Enron's ability to survive political uncertainties in the U.S. is being tested. On Feb. 14, the full Oregon Public Utilities Commission was slated to start public hearings on Enron's plan to merge with Portland General Corp.
So far, Enron's gotten less than a full blessing from OPUC's staff, which loaded the proposed merger with conditions Enron deemed unacceptable.
In Washington, D.C., FERC appears headed down the same road. NorAm Energy claims FERC is trying to frustrate plans to merge with Houston Industries (HI) by issuing an order requiring commission review under Section 203 of the Federal Power Act, although HI does not fall under FERC jurisdiction. Such delays may become commonplace, analysts say, as gas-electric mergers undergo their first tests in the regulatory arena this year (OGJ, Feb. 5, 1997, p. 19).
ARCO and Russian oil giant Lukoil have finalized their joint venture to invest as much as $5 billion in oil and gas projects in the former Soviet Union the next 5 years (OGJ, Sept. 23, 1996, Newsletter).
Plans call for spending as much as $400 million in 1997.

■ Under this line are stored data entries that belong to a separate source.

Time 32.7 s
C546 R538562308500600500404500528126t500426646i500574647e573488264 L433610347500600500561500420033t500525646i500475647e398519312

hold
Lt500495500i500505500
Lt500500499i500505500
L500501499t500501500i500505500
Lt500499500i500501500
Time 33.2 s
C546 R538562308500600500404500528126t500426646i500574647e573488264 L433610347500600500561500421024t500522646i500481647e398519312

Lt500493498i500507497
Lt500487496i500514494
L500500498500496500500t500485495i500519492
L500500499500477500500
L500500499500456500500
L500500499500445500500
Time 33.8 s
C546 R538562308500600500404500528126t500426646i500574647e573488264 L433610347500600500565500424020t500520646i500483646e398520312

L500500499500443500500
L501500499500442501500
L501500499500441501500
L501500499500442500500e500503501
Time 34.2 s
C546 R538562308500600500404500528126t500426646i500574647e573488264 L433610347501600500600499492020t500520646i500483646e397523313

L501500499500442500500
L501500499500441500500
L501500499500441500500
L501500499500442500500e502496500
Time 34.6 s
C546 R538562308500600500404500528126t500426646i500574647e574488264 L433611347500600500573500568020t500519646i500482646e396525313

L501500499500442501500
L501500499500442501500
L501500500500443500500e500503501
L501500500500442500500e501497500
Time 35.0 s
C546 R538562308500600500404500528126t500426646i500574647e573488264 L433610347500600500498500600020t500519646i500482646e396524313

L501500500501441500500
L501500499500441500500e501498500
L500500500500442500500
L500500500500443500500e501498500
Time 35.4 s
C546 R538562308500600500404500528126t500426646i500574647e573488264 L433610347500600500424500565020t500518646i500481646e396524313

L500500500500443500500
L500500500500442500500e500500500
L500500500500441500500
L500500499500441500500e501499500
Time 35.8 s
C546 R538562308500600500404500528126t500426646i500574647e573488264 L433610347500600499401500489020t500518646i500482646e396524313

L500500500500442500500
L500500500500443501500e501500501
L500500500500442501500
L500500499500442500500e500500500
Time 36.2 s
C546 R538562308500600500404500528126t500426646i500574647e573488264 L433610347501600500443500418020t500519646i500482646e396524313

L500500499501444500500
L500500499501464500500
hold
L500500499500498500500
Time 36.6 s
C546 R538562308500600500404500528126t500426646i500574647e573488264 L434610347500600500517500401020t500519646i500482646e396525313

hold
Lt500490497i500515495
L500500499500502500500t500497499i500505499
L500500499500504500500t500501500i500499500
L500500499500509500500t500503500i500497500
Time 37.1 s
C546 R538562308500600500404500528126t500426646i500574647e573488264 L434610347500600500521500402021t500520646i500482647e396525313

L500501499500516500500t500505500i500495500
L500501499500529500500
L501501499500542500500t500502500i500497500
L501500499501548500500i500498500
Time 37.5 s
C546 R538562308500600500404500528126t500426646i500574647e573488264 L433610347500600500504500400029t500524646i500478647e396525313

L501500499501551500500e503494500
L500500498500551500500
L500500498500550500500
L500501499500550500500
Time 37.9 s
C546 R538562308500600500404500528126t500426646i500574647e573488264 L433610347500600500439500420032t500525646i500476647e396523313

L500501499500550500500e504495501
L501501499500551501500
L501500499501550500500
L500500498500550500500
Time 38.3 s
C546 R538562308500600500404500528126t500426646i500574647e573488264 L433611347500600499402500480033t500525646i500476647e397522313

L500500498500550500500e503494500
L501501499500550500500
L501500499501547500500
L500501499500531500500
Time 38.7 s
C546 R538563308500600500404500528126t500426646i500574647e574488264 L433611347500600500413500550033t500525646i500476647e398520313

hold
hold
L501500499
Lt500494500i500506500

Elsewhere in the FSU, Turkmenistan and Azerbaijan are clashing over ownership of Caspian Sea oil. Turkmenistan says it owns Azeri oil field and part of Chirag field, both in a sector claimed by Azerbaijan.
In Russia's Siberia, the vast Priobskoye oil project-in which Amoco holds a key stake-is getting bogged down over lack of final parliamentary approval of production-sharing legislation. Bill is now is delayed over expected reshuffling of the government commission dealing with the issue.